Strict concavity of the growth indicator function for relatively Anosov groups
Abstract
Let $\Gamma$ be a discrete subgroup of a connected semisimple real algebraic group of higher rank.
The growth indicator function $\psi_\Gamma$ records the directional exponential growth of the Cartan projections of elements of $\Gamma$ in the positive Weyl chamber $\mathfrak a^+$.
We prove that if $\Gamma$ is a non-elementary relatively Borel Anosov group, then $\psi_\Gamma$ is strictly concave on non-collinear directions.
We prove this by establishing the $\mathcal C^1$-smoothness of the Manhattan hypersurface, defined as the unit level set of the critical-exponent map $\phi\mapsto\delta^\phi(\Gamma)$.

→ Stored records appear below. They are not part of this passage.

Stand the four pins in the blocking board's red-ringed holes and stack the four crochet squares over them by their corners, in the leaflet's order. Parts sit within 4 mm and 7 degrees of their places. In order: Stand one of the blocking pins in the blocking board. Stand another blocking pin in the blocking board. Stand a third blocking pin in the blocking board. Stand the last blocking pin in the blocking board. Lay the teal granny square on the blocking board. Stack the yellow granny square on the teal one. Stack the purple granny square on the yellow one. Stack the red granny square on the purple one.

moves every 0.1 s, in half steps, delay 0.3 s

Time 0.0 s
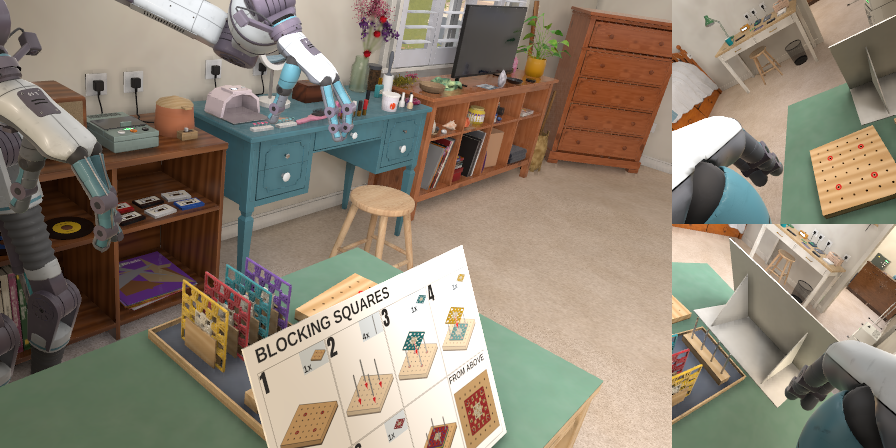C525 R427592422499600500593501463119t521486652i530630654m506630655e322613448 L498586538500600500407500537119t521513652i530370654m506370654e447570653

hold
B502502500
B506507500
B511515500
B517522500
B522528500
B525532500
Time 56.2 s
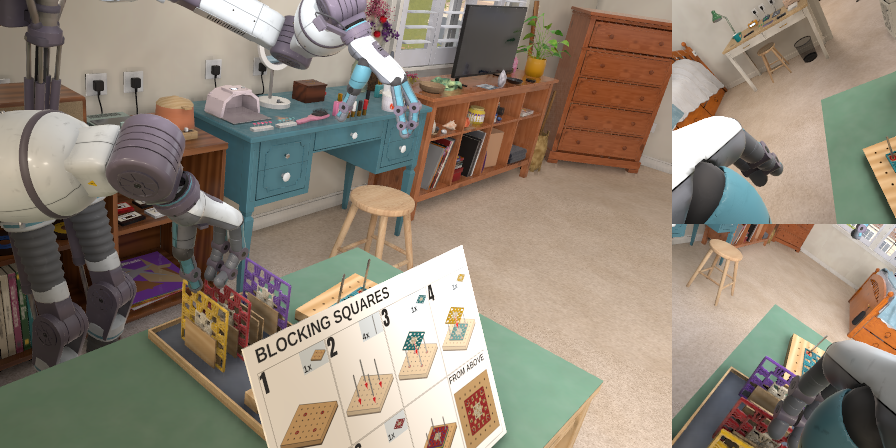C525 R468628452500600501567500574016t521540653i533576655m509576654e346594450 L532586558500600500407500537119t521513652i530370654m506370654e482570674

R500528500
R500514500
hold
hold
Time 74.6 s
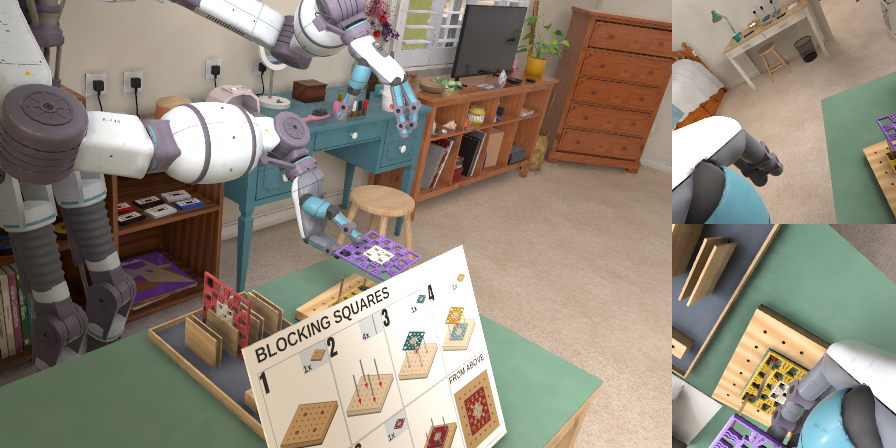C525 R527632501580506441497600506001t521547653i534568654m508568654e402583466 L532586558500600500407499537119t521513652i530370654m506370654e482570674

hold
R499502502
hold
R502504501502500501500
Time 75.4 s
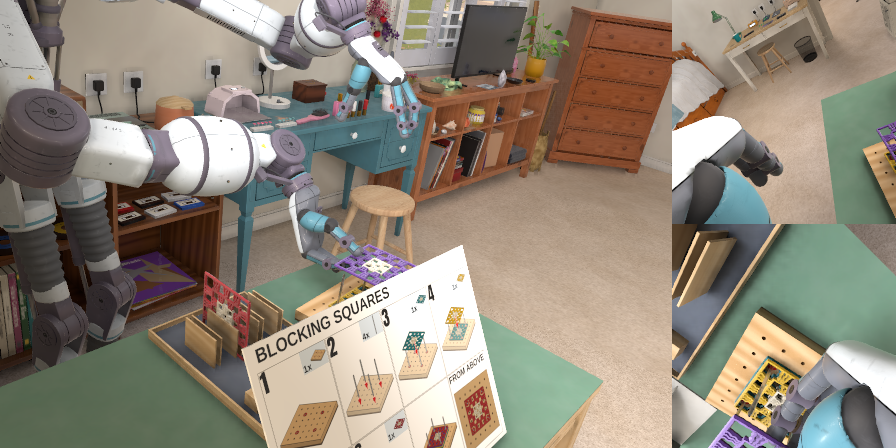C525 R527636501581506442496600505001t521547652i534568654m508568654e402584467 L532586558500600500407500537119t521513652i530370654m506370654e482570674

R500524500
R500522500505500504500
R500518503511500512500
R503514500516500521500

More generally, for a non-elementary $\theta$-transverse group, we prove local $\mathcal C^1$-regularity near every point of the $\theta$-Manhattan hypersurface that is positive on the $\theta$-limit cone and has a critical gap at infinity.
In particular, the $\theta$-Manhattan hypersurface is globally $\mathcal C^1$ for relatively $\theta$-Anosov groups, and their $\theta$-growth indicator functions are strictly concave on non-collinear directions.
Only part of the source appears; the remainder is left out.